Download or read book The Gates of the Alamo written by Stephen Harrigan and published by Vintage. This book was released on 2017-01-24 with total page 594 pages. Available in PDF, EPUB and Kindle. Book excerpt: A New York Times bestselling novel, modern historical classic, and winner of the TCU Texas Book Award, The Spur Award and the Wrangler Award for Outstanding Western Novel It’s 1836, and the Mexican province of Texas is in revolt. As General Santa Anna’s forces move closer to the small fort that will soon be legend, three people’s fates will become intrinsically tied to the coming battle: Edmund McGowan, a proud and gifted naturalist; the widowed innkeeper Mary Mott; and her sixteen-year-old son, Terrell, whose first shattering experience with love has led him into the line of fire. Filled with dramatic scenes, and abounding in fictional and historical personalities—among them James Bowie, David Crockett, William Travis, and Stephen Austin—The Gates of the Alamo is a faithful and compelling look at a riveting chapter in American history.
Download or read book Alamo Heights written by Scott Zesch and published by TCU Press. This book was released on 1999 with total page 346 pages. Available in PDF, EPUB and Kindle. Book excerpt: A socialite and a novelist join forces in San Antonio, Texas, to prevent the destruction of the mission which was the site of the Battle of Alamo. City politicians, in cahoots with businessmen, want the site for commercial development. A first novel.

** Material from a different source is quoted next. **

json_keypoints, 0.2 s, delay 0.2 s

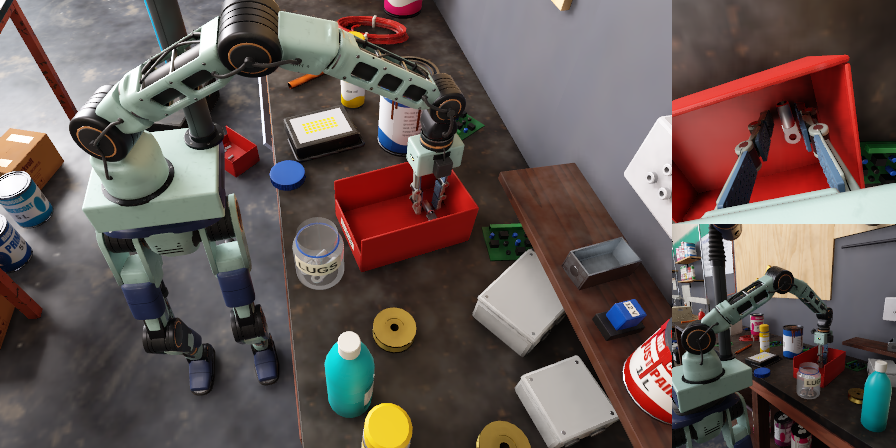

Download or read book The Alamo written by Frank Thompson and published by Voice. This book was released on 2004-03 with total page 396 pages. Available in PDF, EPUB and Kindle. Book excerpt: Although The Alamo fell in the early morning of March 6, 1836, the death of the Alamo defenders has come to symbolize courage and sacrifice for the cause of liberty. The memories of James Bowie, Davy Crockett, and William B. Travis are as powerful today as when the Texan Army routed Santa Anna to the cry "Remember the Alamo!" This book is more than a tribute to those who fell defending the mission. It is a thoroughly researched, vividly illustrated, objective description of the circumstances building up to and leading from that stand. By using contemporary writings, this history describes the political and military organizations of both sides, the weapons and equipment available to them, and the enduringly famous personalities involved, creating a vivid picture of this dramatic battle and the period in which it was fought.